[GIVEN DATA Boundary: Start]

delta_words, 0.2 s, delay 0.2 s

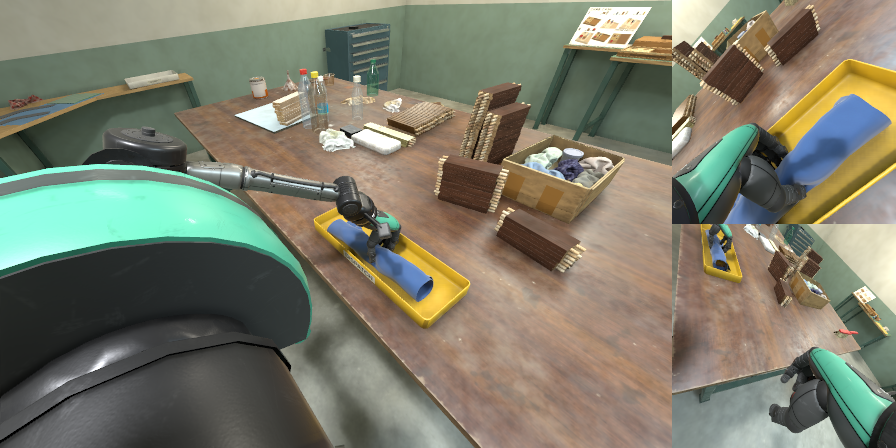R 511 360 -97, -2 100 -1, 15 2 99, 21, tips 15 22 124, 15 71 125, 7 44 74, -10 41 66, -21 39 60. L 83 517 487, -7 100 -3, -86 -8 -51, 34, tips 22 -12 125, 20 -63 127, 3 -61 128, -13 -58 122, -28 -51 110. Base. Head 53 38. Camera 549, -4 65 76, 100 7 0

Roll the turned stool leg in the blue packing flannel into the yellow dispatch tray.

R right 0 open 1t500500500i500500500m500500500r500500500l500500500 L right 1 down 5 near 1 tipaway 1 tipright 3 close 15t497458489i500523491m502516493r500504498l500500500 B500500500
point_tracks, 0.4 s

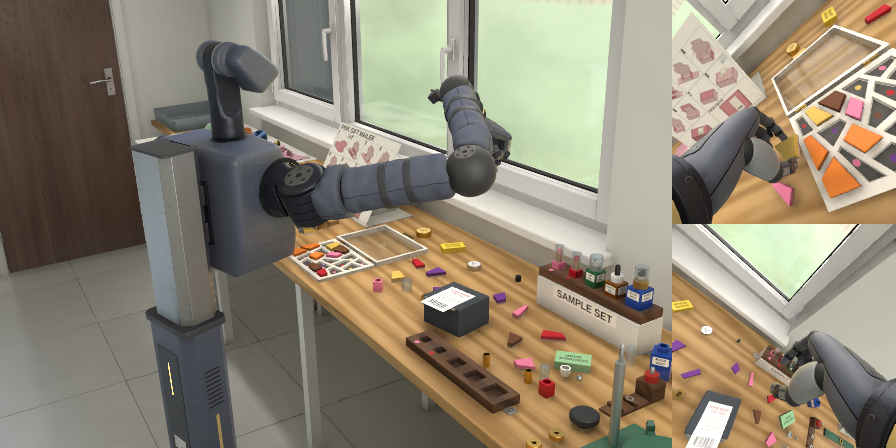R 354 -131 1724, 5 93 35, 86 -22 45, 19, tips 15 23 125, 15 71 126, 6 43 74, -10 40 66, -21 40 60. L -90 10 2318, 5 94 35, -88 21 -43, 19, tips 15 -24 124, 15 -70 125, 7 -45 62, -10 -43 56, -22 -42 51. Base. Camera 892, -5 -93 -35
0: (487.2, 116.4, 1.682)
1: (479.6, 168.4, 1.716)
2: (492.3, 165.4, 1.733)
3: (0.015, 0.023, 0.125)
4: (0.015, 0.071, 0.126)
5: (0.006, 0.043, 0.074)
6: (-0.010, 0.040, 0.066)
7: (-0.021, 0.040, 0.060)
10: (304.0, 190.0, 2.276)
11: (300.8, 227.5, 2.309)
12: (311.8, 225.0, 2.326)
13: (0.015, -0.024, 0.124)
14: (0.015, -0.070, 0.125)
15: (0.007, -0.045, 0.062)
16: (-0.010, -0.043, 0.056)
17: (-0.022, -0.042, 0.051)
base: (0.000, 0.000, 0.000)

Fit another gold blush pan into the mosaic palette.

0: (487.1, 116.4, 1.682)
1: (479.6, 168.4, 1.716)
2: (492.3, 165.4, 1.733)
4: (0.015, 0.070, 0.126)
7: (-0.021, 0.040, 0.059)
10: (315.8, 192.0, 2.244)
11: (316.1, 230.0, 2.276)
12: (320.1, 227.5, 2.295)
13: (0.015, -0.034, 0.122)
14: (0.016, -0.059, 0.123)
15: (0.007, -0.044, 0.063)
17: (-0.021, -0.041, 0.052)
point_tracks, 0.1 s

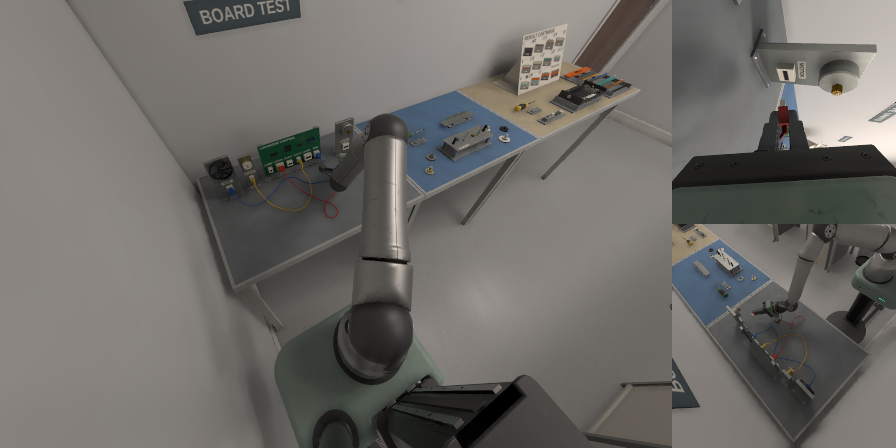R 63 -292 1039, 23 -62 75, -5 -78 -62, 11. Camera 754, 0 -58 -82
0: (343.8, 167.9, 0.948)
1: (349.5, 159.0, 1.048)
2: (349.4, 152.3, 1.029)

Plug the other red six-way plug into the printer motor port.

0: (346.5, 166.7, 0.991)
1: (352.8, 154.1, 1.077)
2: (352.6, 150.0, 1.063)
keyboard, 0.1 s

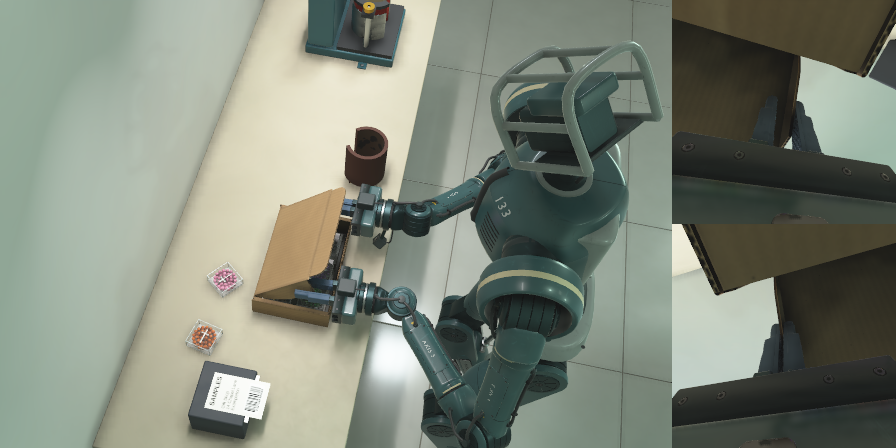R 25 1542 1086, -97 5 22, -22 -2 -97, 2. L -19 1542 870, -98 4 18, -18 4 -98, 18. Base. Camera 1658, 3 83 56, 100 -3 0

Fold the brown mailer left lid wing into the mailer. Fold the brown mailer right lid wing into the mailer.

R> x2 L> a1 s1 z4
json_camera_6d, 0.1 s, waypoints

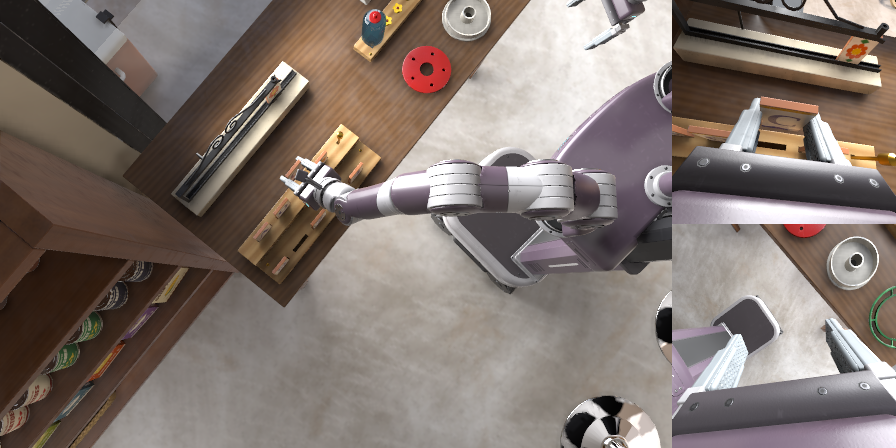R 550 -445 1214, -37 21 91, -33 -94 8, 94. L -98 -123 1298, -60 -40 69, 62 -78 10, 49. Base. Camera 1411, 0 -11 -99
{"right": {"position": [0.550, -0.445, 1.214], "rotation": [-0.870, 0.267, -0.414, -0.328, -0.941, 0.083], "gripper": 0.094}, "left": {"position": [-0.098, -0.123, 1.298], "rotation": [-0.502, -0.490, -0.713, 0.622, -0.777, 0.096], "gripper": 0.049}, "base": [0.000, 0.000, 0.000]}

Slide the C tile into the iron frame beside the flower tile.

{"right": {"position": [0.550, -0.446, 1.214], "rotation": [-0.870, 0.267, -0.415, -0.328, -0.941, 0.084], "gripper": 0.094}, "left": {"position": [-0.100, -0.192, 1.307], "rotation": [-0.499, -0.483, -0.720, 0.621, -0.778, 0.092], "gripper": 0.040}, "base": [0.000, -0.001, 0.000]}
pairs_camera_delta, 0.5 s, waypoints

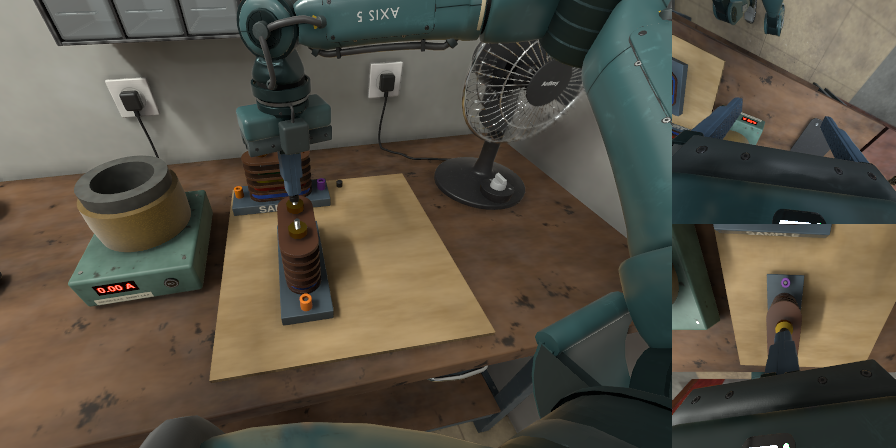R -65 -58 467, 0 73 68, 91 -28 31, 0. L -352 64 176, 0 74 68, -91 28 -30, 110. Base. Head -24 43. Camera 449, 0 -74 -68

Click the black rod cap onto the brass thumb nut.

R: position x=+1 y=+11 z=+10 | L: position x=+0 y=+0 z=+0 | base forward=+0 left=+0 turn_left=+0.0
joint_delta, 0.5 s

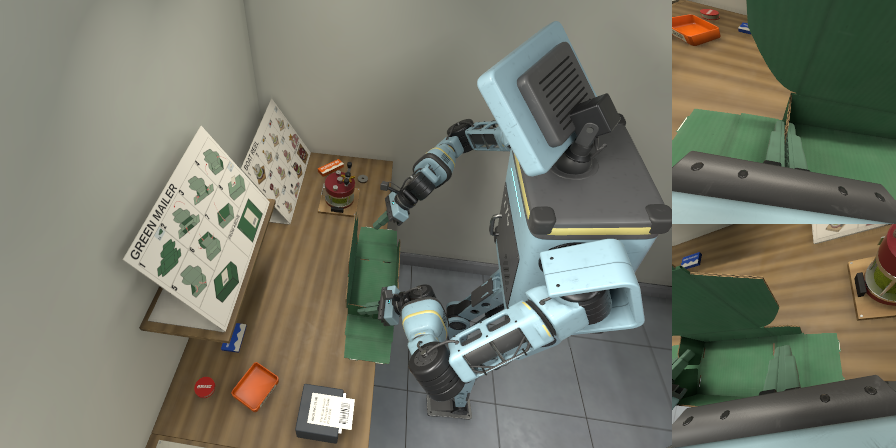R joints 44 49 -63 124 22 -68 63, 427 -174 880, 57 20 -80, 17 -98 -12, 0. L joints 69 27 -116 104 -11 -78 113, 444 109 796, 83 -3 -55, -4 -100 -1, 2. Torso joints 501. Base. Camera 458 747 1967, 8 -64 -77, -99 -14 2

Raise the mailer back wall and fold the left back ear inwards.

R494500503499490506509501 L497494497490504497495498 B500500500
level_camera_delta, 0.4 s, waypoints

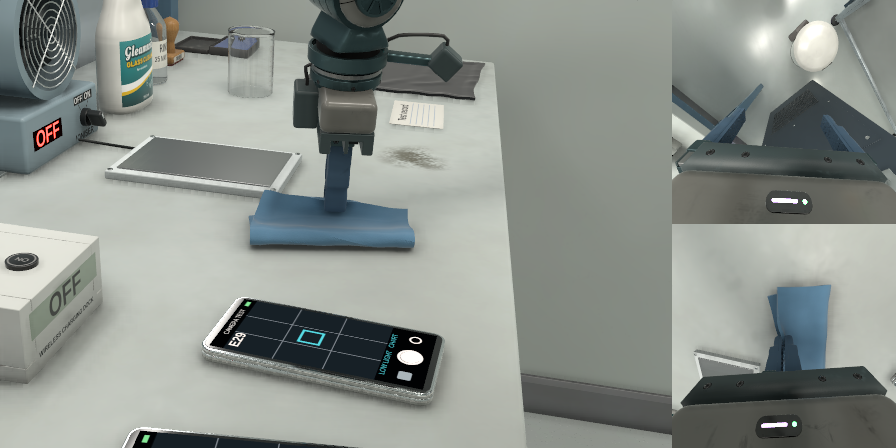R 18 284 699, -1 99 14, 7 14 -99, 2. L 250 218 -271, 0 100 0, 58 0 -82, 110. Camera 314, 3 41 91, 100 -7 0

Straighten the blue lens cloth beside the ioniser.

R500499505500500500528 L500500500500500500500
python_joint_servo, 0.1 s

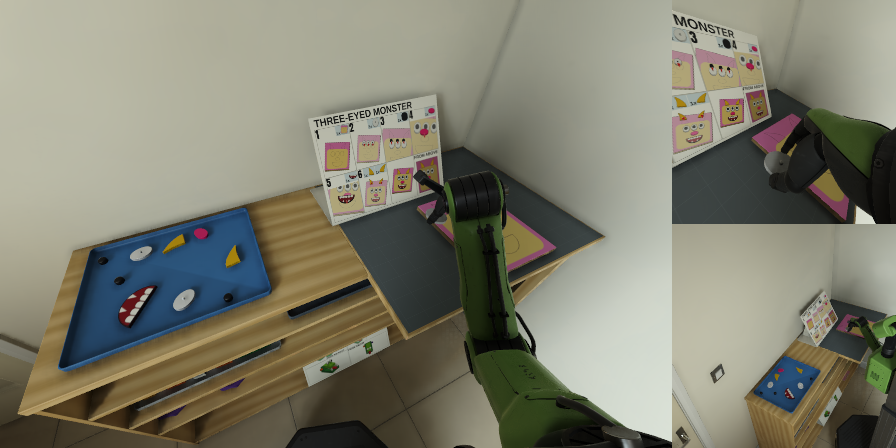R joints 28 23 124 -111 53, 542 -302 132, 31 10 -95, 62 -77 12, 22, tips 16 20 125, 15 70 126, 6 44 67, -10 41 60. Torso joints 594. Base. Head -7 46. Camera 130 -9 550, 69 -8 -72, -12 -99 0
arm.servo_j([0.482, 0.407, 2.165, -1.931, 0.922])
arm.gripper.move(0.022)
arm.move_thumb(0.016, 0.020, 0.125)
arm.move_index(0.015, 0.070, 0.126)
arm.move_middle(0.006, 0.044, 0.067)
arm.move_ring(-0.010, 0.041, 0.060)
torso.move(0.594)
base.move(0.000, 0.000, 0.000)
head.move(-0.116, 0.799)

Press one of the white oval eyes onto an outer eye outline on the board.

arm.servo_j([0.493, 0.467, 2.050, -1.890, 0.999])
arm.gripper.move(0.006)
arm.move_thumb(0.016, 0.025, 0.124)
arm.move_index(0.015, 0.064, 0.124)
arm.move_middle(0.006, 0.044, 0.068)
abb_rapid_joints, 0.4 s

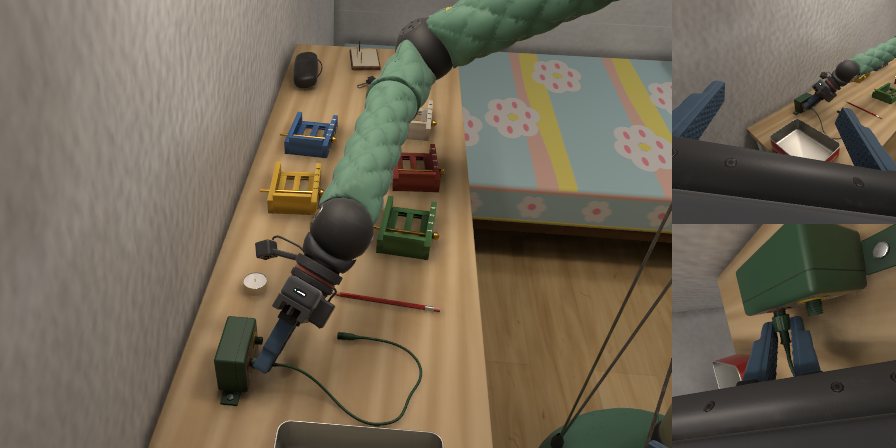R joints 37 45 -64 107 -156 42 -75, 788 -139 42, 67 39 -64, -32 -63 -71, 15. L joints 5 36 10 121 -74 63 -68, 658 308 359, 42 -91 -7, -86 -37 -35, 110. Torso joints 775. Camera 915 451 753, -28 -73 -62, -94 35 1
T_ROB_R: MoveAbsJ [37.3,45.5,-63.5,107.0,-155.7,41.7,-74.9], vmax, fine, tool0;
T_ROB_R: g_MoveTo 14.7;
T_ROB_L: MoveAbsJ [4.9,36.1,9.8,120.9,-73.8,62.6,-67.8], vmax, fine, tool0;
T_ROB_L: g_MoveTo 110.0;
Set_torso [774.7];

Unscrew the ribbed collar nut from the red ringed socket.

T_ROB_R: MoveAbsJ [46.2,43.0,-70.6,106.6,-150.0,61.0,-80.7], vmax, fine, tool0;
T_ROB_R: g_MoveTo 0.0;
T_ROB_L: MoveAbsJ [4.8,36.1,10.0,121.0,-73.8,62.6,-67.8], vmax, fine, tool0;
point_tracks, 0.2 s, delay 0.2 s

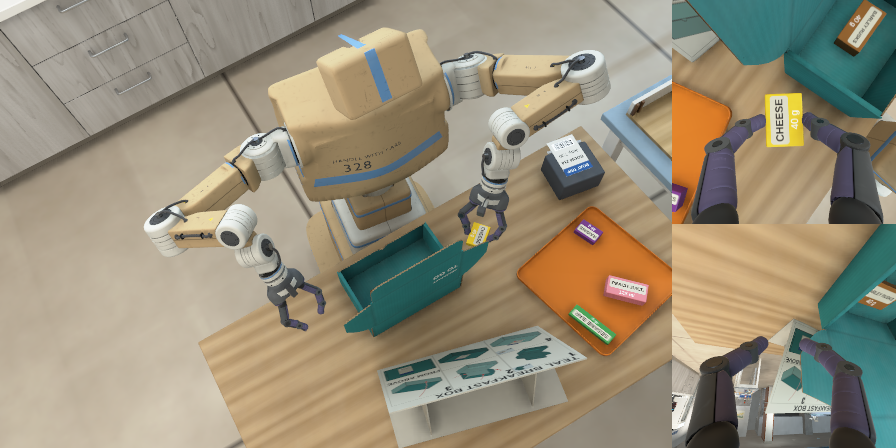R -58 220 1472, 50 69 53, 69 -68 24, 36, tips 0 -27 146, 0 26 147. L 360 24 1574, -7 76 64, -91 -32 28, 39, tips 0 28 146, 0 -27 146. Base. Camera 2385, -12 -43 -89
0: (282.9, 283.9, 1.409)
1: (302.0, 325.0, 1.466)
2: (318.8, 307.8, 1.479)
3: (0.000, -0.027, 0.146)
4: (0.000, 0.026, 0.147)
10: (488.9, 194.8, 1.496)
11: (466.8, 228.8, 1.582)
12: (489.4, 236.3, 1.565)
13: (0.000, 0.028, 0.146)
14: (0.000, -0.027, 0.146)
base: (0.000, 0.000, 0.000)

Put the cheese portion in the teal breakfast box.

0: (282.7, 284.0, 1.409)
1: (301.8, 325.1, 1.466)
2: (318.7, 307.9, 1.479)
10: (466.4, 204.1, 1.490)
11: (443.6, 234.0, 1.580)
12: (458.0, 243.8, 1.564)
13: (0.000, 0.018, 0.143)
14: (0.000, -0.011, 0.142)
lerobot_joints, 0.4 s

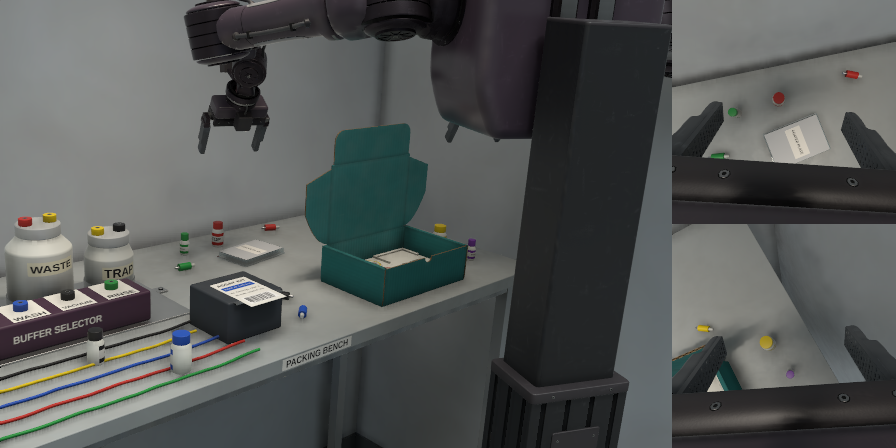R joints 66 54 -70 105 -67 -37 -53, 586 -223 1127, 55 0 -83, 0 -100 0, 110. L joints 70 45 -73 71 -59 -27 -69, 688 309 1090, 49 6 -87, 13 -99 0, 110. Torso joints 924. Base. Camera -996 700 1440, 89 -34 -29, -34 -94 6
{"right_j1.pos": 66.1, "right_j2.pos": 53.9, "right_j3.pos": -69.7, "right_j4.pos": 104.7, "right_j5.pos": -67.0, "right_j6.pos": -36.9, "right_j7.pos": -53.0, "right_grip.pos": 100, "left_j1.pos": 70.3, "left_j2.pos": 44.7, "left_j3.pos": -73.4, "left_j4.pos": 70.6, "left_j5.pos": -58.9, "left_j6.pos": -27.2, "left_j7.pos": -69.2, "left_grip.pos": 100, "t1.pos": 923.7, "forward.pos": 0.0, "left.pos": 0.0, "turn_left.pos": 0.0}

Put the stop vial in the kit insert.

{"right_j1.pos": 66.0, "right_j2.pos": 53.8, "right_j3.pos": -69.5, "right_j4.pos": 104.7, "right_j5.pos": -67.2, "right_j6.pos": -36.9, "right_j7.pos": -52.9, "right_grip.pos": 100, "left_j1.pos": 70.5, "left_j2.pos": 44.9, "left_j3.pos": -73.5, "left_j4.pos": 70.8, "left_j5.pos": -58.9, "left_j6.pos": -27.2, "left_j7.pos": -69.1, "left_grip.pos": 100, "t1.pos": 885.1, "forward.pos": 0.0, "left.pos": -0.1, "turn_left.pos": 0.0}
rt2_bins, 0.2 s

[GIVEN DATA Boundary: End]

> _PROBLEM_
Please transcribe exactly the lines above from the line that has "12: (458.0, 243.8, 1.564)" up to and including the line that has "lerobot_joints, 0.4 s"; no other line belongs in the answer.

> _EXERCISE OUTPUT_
12: (458.0, 243.8, 1.564)
13: (0.000, 0.018, 0.143)
14: (0.000, -0.011, 0.142)
lerobot_joints, 0.4 s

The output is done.